A trans-disciplinary centre, the original idea began 20 years ago as a not-for-profit organization dedicated to digital culture. Over the years it evolved and has now become a landmark location on Montreal’s renowned St. Laurent Boulevard.

The SAT centre contains an artist-in-residence program, research facilities and the dome known as the Satosphere. Built for shared immersion experiences, the Satosphere is the first permanent immersive environment dedicated to art creation and visualization, with a 360° spheric projection screen. 

It is described as placing the audience at the centre of audiovisual works, and a new tool to create palpable and enveloping human experiences.

“In the daytime we create work, we experiment with it, and at night we sell tickets for Montrealer’s who are interested in more avant garde art forms” Courchesne explains.

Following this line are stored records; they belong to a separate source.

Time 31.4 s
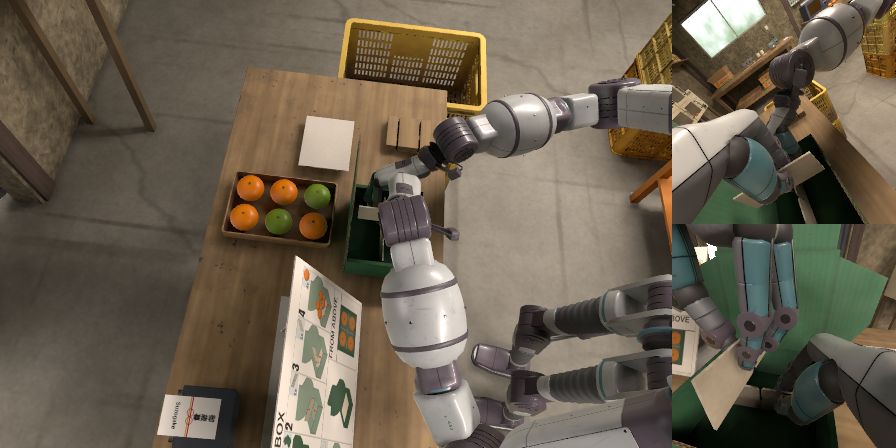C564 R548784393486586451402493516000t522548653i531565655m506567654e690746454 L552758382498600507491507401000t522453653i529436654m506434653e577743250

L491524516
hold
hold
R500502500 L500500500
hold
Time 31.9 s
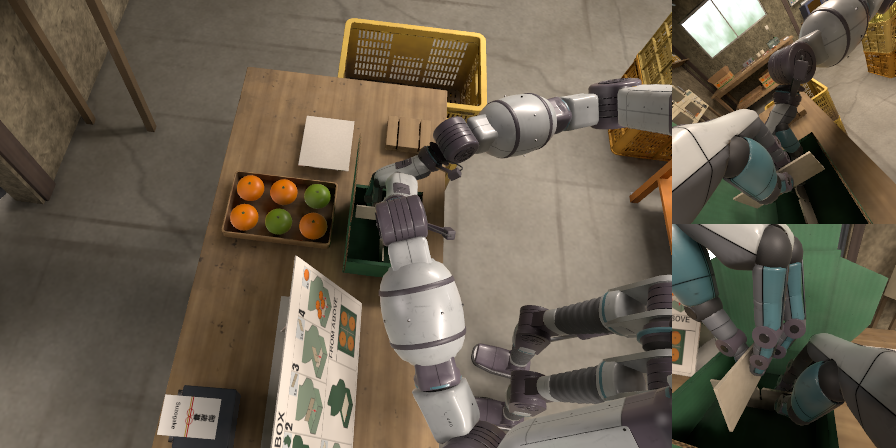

“The smell of bread is something everyone can relate to”

SAT’s Food Lab, with the Satosphere in the background, is a big hit with Montrealers.

The savy inclusion of what’s called the “Food Lab” in recognition of all the senses, was also brilliant planning. In order to draw visitors to the centre, the people Courchesne says might otherwise leave the city centre and go home at 5 pm, the venue was created, complete with an inviting terasse.

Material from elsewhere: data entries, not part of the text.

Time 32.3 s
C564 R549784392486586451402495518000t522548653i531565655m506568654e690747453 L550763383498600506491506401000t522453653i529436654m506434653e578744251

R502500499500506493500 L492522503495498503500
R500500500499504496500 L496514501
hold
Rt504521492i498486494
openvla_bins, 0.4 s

Courchesne explains: “To compensate for the unfamiliarity of digital media, especially around immersion, we need to have something that’s very familiar, so the image was the odour of bread, the smell of bread is something everyone can relate to, so combining the idea of a bar and restaurant next to a very advanced instrument to create immersive experience was a good combination,”

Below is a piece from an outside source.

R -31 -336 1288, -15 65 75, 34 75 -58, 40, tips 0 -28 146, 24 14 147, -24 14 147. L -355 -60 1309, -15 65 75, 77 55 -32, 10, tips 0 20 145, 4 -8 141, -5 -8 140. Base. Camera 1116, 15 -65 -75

It’s working; the audience, the visitors and the diners are coming. “We’ve basically created something that is sustainable with very little public funding” said Courchesne.

The symposium, the annual gathering was the next step in sharing the work going on at the centre, both in immersion and full-dome creations, the content created for other planetariums.

Luc Courchesne describes it as a “working meeting” with people from across this digital milieu, those he describes as, “the craft people, people who have the ideas, who create the experience, who produce them, who distribute them, but also people of the general public who have an interest in these new forms of media which is going to become mainstream for sure very quickly with all these devices coming out.”

The focus on sound this year evolved from the last two syposium experiences during which Courchenes says, they were obsessed with images. When someone commented last year that while the the sound is central to the experience, it always remains on the sidelines, the people at SAT listened.

As for how all this cutting edge research and development will reach the rest of us, Courchesne has a glimpse of the future in what he is witnessing in the work going on at SAT.

“It’s great to see that people that are in their early creative career have the whole new medium in their hands and they will have time to master it and come up with, you know, beautiful experiences that will be rich, I think, as cinema has been in the twentieth century.”